De tekst is van Dr. Jozef Weyns - ontwerper en eerste bouwer van dit Vlaamse Openluchtmuseum - en is verlucht met 8 tekeningen van Herman Verbaere. Fotograaf van de 66 foto's is de medestichter en leraar aan de Academie voor Schone Kunsten te Genk, Willy Minders. Zoals naar gewoonte bevat ook dit fotoboek van Lannoo een Franse, Engelse en Duitse samenvatting van de tekst en kommentaar bij tekeningen en foto's. Hiervoor zorgden de bekende vertalers Henri Fagne, Arthur Birt en Georg Hermanowski. Verder werkten er nog aan mee: Luk Mestdagh als grafische vormgever en F. Pinckers die een plattegrond van het domein en een kaart met aanduiding der plaatsen waarvandaan er monumenten te Bokrijk zijn, tekende.
Uitgaande van de historische oorsprong van Bokrijk en van het ontstaan van de idee er een openluchtmuseum te bouwen, leidt Dr. Weyns op een populair-wetenschappelijke wijze de lezer in het museum rond. Elk gebouw - kerk, boerderij of woning - en elk gebruiksvoorwerp dat er te zien is - het ‘zijn’ van Bokrijk - worden aan hem voorgesteld. De oorsprong en het gebruik ervan worden verklaard. De ‘zin’ van Bokrijk vat hij als volgt samen: ‘Het openluchtmuseum schrijft zichtbare, waarneembare geschiedenis (...) van het leven van alledag: van het bouwen en wonen, het koken en eten, het vuurmaken en slapen, (...), en honderden feiten en feitjes meer’ (p. 19).

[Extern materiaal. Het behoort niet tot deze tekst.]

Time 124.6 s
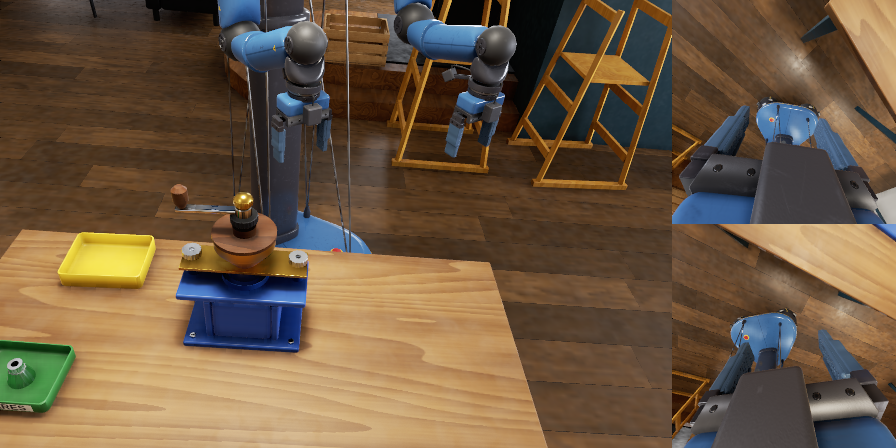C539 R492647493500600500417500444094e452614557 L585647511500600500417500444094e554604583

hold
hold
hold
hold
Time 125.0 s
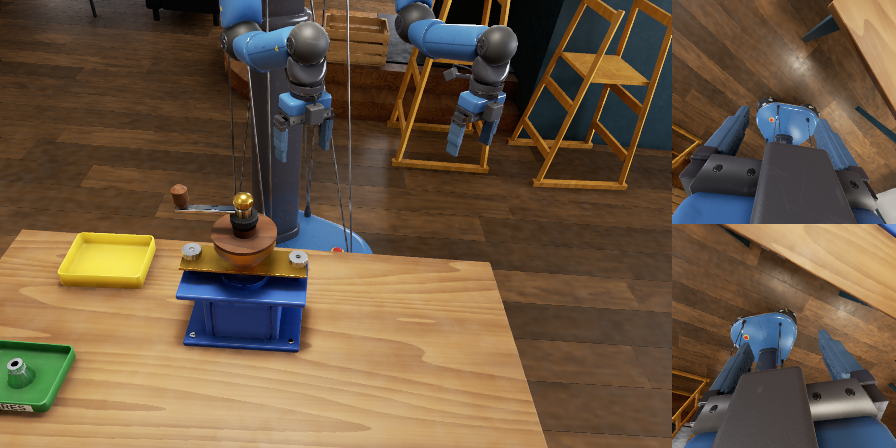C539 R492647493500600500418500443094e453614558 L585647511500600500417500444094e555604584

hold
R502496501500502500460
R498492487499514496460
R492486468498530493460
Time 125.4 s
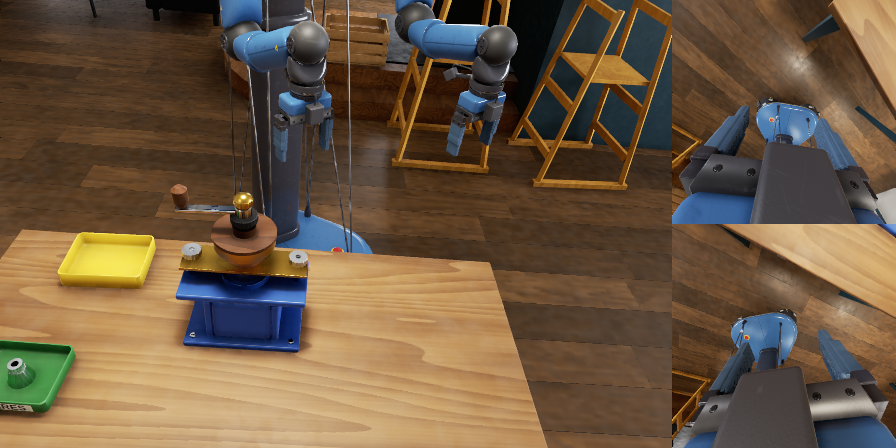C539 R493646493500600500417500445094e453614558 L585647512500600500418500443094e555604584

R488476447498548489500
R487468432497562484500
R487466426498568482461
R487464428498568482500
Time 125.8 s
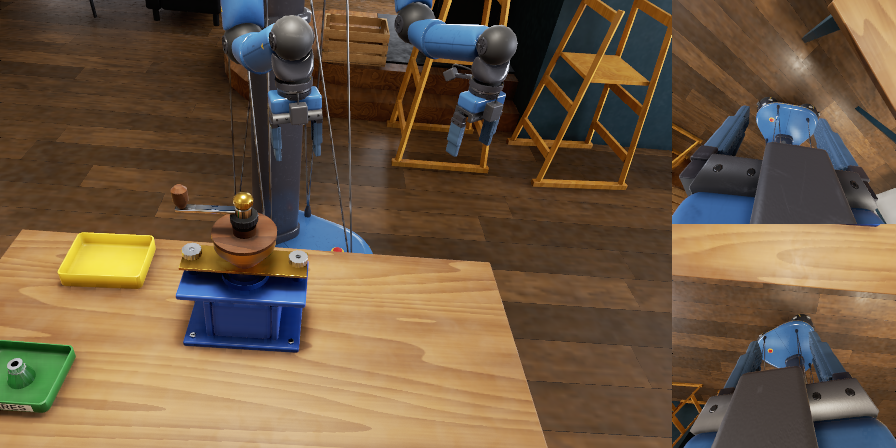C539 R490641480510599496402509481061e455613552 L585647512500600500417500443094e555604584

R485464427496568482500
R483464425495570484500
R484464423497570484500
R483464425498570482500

Interessant is het te vernemen dat men te Bokrijk de eigen bouwtrant en levenswijze van drie dorp-types - waaraan nog steeds ‘her’bouwd wordt - wil bewaren. Deze dorpen zullen beantwoorden aan de drie grote kultuurlandschappen die Weyns in het Vlaamse land onderkent: 1) het arm heidelandschap (de Kempen), 2) het vruchtbaar heuvelland (Haspengouw, Brabant en Zuid-Oost-Vlaanderen), 3) de vruchtbare, waterrijke laagvlakte (de Scheldepolder, Noord-Oost-Vlaanderen en West-Vlaanderen). Deze rondleiding door Dr. Weyns wordt rijkelijk visueel gemaakt door middel van de tekeningen tussen de tekst en door de foto's achteraan.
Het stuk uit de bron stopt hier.